Most are members of the Palestinian General Security service in Gaza, which is more a ragtag group with little combat experience than an organized military outfit. Ajez will need to rely on a hard core of disciplined Fatah and Jihad Islami units to be found in Rafah, Deir Balakh and Khan Younes who found they could work well together in the battles of Rafah.

Odd men out are the Hamas terrorists who are confused and in disarray since their leaders Sheikh Ahmed Yassin and Abdel Aziz Rantisi were assassinated by Israel.

Question marks hang over Arafat’s next moves and the action General Ajez is capable of given his meager resources of trained military personnel.

Palestinian sources reveal that Arafat’s initiatives in the Gaza Strip and his order to distribute sidearms to Hamas and Jihad Islami terrorists provoked yet another threat by Ahmed Qureia to quit as Palestinian prime minister. He accused Arafat of raising the crisis to boiling point instead of exerting a calming influence.

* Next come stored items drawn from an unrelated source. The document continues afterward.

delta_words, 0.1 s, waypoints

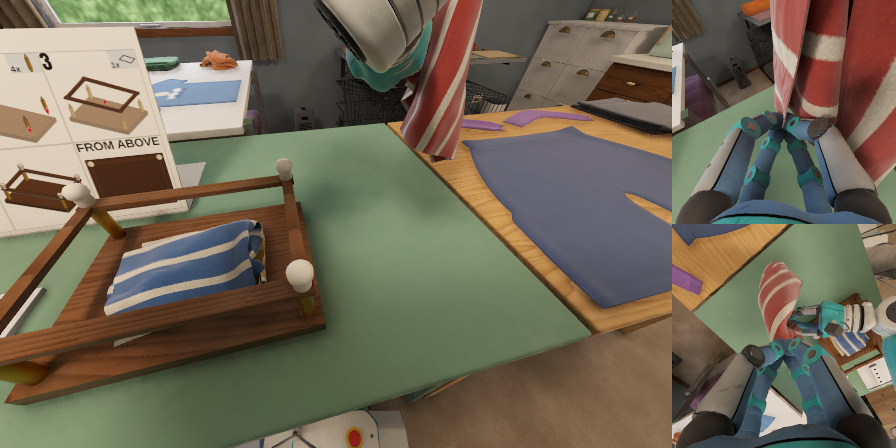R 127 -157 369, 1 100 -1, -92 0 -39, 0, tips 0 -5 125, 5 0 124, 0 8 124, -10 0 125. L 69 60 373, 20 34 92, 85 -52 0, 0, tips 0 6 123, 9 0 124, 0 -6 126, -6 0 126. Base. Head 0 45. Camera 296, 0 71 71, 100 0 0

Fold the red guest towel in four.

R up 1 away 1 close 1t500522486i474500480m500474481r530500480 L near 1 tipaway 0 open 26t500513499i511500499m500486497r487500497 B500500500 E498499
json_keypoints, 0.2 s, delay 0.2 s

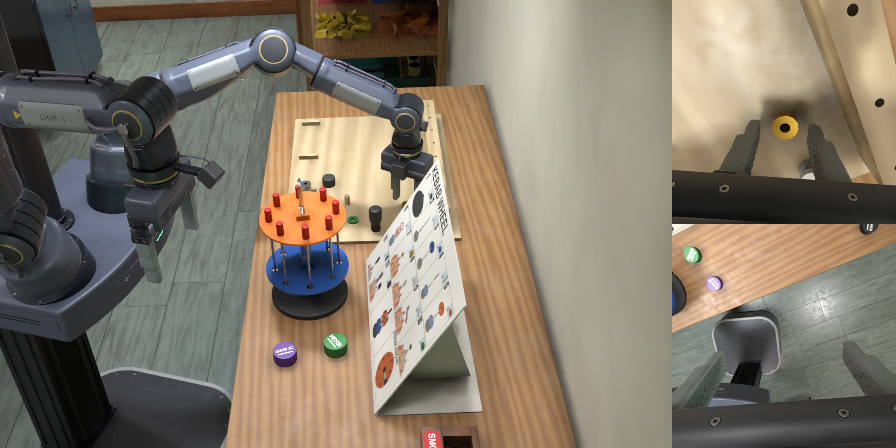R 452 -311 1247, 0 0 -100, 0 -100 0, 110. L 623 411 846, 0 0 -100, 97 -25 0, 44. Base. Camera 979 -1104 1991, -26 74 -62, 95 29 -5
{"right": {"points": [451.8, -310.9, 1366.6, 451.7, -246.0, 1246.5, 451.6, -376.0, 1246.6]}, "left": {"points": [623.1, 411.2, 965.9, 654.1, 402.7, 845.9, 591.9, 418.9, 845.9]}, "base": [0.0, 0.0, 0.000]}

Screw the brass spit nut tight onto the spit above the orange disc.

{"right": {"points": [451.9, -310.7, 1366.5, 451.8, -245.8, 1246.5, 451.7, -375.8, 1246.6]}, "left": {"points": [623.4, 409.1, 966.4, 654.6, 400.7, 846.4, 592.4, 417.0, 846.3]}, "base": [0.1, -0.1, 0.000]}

Egyptian intelligence minister General Omar Suleiman will also seek to restrain Arafat when he visits Ramallah Monday, May 24. In his talks with Israeli leaders in Jerusalem, he will also, according to our sources in Cairo and Jerusalem, voice concern over the presence of the heaviest concentration of Israeli military forces on the Israel-Egyptian border since peace was signed in 1979.

Israeli officials will reply that Israel will reduce this strength the moment Egypt assumes military control of the 3-4 kilometer stretch of the Gaza Strip abutting the border, and undertakes to block Palestinian smuggling tunnels at the Sinai end.

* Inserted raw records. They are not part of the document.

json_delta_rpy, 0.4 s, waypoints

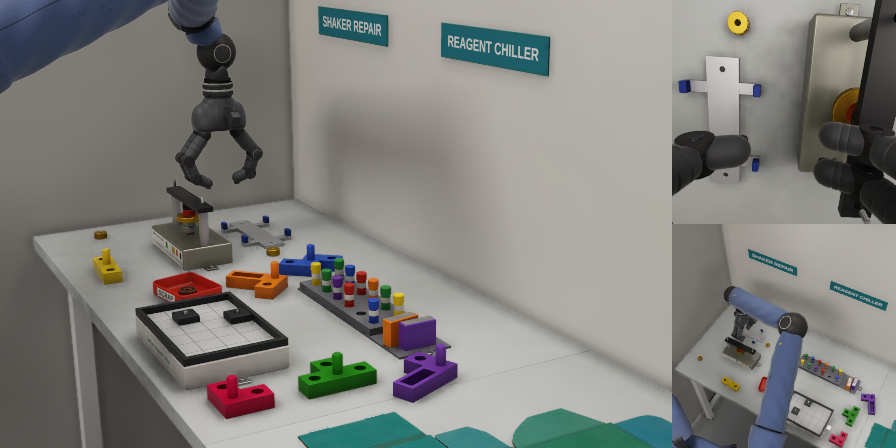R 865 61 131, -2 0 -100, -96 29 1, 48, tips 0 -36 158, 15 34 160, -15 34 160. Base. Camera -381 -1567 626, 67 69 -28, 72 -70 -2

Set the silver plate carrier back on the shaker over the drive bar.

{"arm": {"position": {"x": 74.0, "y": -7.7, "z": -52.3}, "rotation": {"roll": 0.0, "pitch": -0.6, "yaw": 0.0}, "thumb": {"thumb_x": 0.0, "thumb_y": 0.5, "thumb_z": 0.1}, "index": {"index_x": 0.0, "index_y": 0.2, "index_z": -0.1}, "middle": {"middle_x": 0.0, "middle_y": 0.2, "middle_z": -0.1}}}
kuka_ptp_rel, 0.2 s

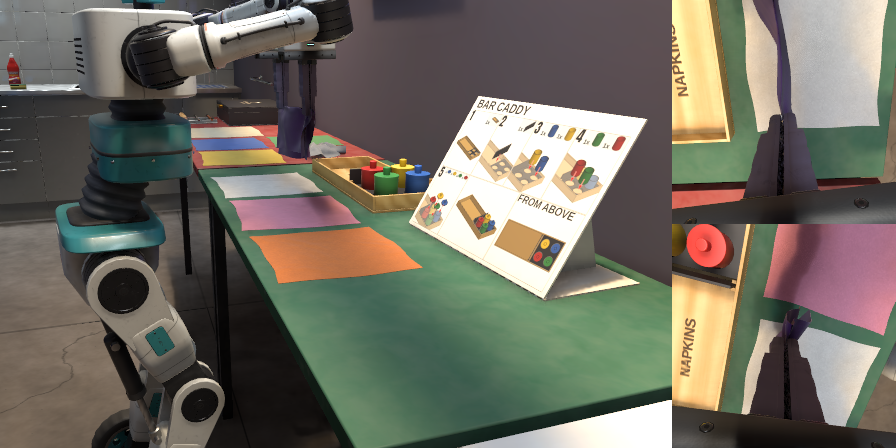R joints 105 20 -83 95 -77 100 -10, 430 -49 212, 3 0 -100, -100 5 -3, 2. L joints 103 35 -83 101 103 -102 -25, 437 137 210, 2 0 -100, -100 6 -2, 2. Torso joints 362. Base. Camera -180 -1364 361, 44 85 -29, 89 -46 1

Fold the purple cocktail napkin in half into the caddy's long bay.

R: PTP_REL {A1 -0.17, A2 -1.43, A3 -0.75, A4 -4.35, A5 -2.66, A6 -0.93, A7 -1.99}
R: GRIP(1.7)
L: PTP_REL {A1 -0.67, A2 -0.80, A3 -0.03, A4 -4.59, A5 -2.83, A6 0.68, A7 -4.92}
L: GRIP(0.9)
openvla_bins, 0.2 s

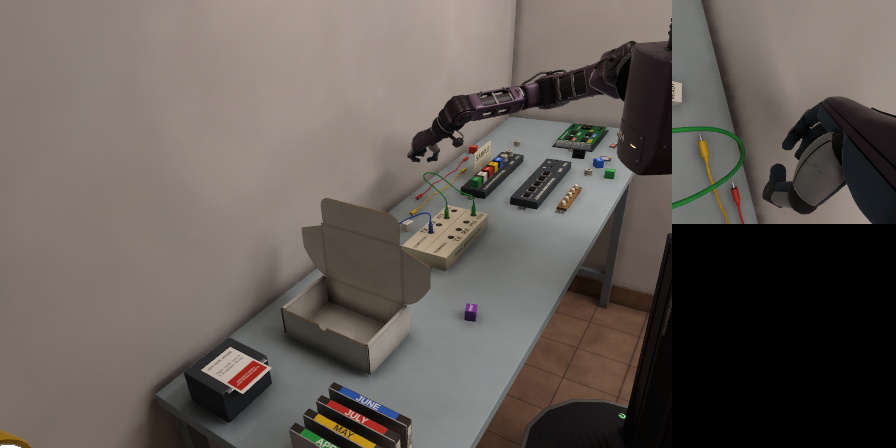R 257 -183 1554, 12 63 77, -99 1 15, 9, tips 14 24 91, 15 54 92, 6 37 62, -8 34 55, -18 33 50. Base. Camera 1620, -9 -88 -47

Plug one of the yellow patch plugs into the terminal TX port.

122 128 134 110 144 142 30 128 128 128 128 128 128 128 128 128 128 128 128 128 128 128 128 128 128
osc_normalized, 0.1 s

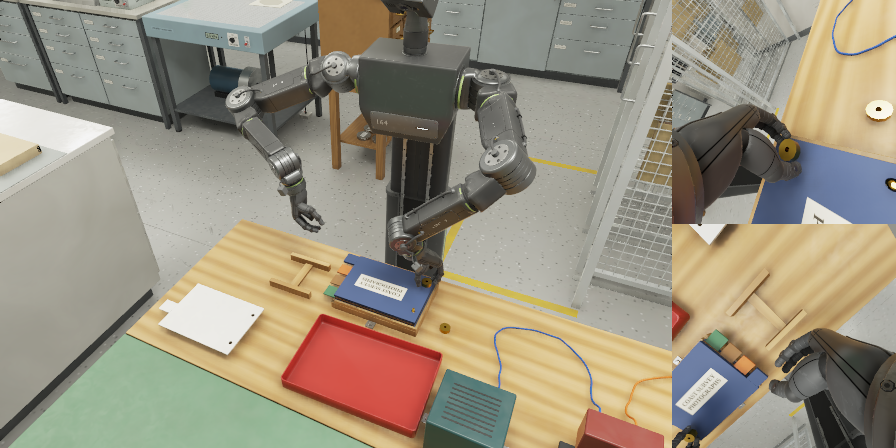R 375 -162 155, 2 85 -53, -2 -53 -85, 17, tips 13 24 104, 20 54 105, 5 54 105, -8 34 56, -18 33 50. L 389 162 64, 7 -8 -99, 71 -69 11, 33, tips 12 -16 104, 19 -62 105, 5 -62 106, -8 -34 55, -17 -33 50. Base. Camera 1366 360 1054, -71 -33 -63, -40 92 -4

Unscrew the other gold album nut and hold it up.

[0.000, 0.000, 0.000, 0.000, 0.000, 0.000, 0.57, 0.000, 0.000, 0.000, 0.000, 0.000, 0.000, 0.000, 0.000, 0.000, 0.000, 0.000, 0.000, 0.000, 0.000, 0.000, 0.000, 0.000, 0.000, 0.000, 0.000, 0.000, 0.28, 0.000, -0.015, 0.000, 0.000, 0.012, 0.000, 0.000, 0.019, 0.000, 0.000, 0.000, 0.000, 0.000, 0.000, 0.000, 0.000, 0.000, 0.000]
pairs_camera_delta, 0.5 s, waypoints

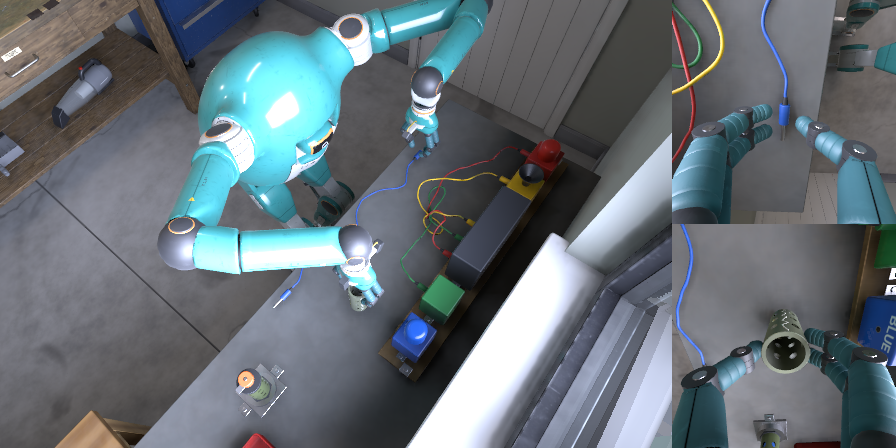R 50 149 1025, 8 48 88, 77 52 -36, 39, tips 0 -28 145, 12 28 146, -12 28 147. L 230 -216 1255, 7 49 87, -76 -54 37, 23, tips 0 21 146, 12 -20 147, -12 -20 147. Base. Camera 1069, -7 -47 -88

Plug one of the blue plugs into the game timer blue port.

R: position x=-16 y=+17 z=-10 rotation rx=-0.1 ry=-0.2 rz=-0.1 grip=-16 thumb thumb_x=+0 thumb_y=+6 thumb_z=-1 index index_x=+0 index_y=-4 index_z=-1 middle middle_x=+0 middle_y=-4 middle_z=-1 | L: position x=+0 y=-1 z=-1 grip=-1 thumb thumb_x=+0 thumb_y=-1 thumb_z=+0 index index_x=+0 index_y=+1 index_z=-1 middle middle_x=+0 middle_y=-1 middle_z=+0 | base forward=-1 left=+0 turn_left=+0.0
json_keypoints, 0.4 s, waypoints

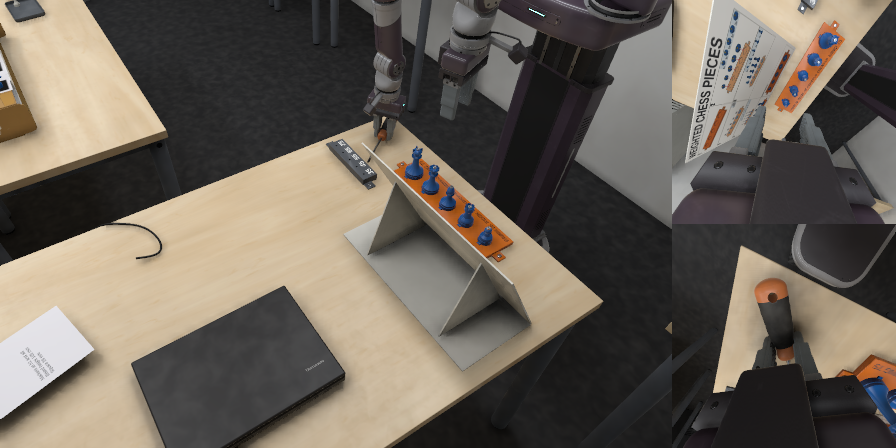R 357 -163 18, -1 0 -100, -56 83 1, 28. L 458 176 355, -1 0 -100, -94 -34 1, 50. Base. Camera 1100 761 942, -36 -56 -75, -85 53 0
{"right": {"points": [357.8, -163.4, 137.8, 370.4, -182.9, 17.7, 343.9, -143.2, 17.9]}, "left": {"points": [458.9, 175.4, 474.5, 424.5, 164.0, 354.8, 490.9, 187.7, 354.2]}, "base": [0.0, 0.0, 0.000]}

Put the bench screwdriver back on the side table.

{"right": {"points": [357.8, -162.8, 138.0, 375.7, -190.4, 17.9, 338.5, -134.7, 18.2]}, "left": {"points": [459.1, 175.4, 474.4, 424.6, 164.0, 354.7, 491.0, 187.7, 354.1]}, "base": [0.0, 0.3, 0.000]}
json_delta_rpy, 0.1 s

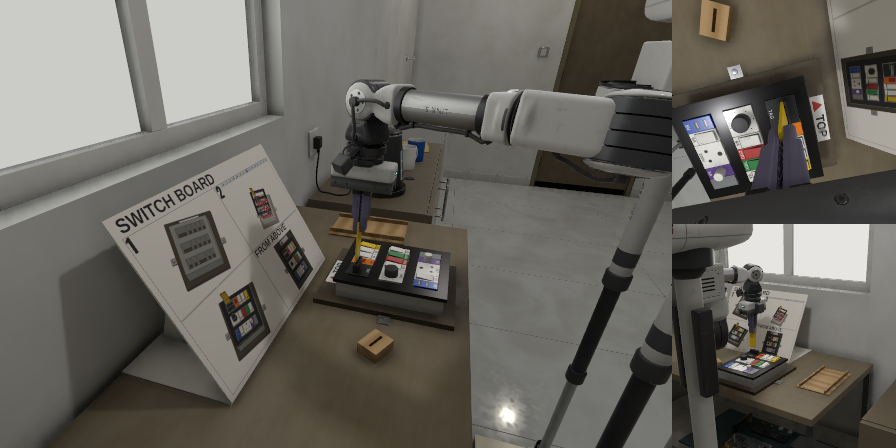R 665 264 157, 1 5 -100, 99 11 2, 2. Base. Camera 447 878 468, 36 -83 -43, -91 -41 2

It is worth noting that Egypt has not uttered a single critical word about the demolition of Palestinian houses in Rafah; neither will the issue figure in Suleiman’s talks in Jerusalem. Three reasons for this omission:

1. Gaza Strip commander Brig. Shmuel Zakka announced Monday that 56 Palestinian house were destroyed in Operation Rainbow. He corrected the earlier figure of 10 after investigation but it came nowhere near the many hundreds falsely reported.

Egyptian president Hosni Mubarak and Suleiman know this because they are not nourished by partially faked Palestinian propaganda images but by aerial photos in real time.

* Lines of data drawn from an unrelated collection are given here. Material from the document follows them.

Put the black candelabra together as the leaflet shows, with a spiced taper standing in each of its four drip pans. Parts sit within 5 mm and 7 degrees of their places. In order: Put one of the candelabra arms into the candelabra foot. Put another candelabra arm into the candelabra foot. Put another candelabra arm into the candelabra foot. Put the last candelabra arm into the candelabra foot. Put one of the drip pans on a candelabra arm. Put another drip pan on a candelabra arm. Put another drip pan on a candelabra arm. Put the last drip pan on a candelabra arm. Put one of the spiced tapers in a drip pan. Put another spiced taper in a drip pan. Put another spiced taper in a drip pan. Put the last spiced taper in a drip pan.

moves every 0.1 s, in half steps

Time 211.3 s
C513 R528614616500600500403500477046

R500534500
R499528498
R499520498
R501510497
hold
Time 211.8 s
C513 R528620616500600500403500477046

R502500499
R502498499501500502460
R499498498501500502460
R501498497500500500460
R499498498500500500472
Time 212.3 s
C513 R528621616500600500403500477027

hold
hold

2. Many demolitions attributed to Israel were self-inflicted. Some were caused by bomb traps that went off after being laid inside front doors to blow up Israeli soldiers. Certain scenes beamed by television screens around the world showed homes ruined in other places and other times. Rafah inhabitants have also developed a lucrative scam: they remove the roofs from their houses, fire bullets into the walls and windows and then claim compensation from UNWRA and the Palestinian Authority for the damage they suffered from Israel’s “inhuman attacks.” Once they are paid, the roofs go back on again.

3. Neither will the visiting Egyptian general make an issue of the two rows of Fatah houses condemned for demolition to widen and secure the Philadelphi Route. The same aerial photos have shown most to be vacant of civilian occupants, some abandoned two years ago.

Israel continues to emasculate the brave killers of their own children.